Note that when evaluating $y$, it doesn’t matter which equation we use from the original equation. In the example above, we used the first equation because it was easier to compute, but using the second equation leads us to the same solutions.
Number of Solutions
There can be $2$, $1$, or $0$ points of intersection, depending on the arrangement of the parabolas.

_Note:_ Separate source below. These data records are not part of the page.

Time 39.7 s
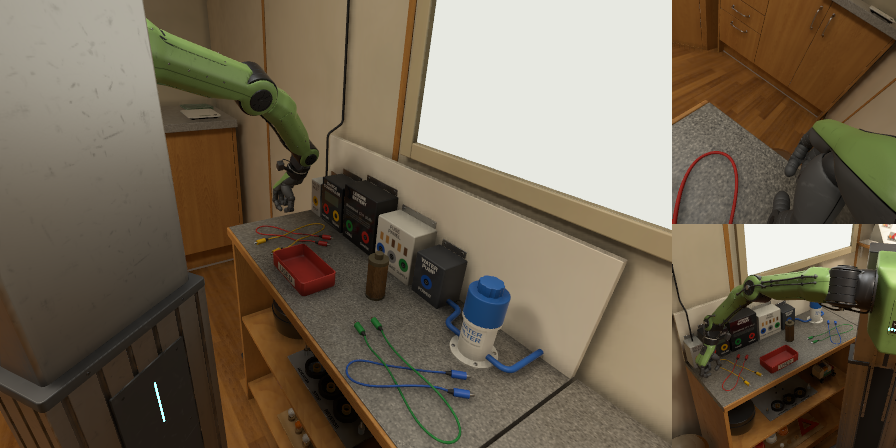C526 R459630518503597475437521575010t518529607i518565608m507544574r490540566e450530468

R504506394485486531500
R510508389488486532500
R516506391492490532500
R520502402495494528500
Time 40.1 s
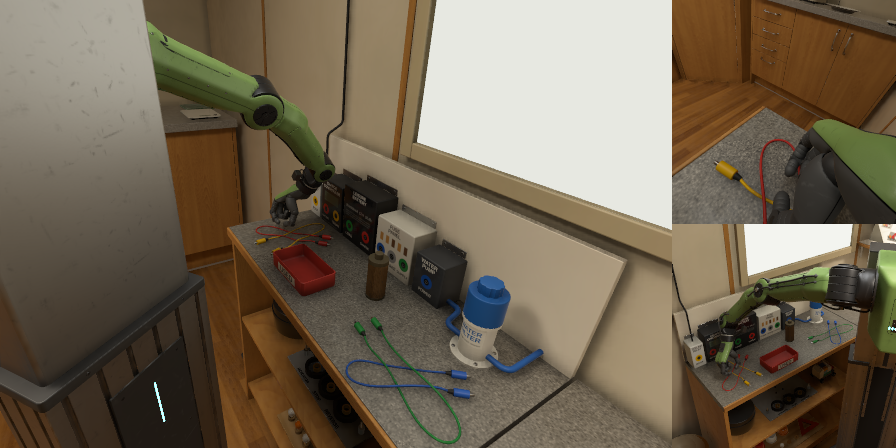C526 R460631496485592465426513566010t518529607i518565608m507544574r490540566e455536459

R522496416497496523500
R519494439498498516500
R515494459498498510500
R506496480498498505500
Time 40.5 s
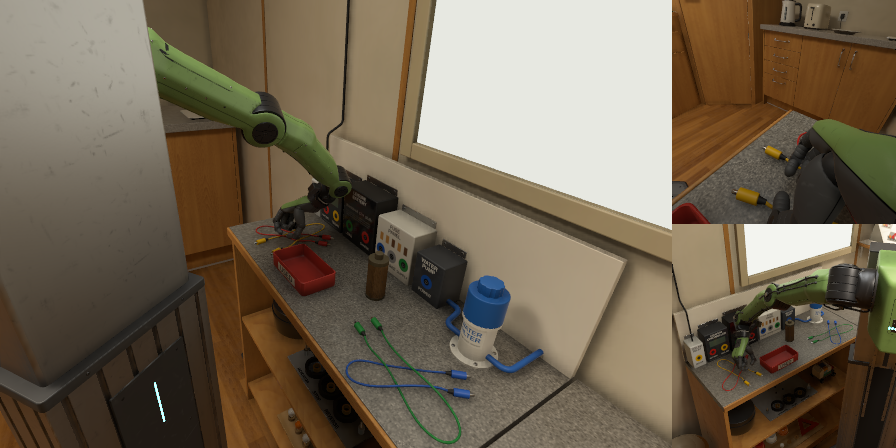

Just like in linear equations, if the result reduces down to a true statement, then there are infinitely many solutions because both equations in the system actually represent the same parabola.
On the other hand, if the result reduces down to a false statement, then there are no solutions because the parabolas never intersect.
Exercises
Solve the following systems of quadratic equations. (You can view the solution by clicking on the problem.)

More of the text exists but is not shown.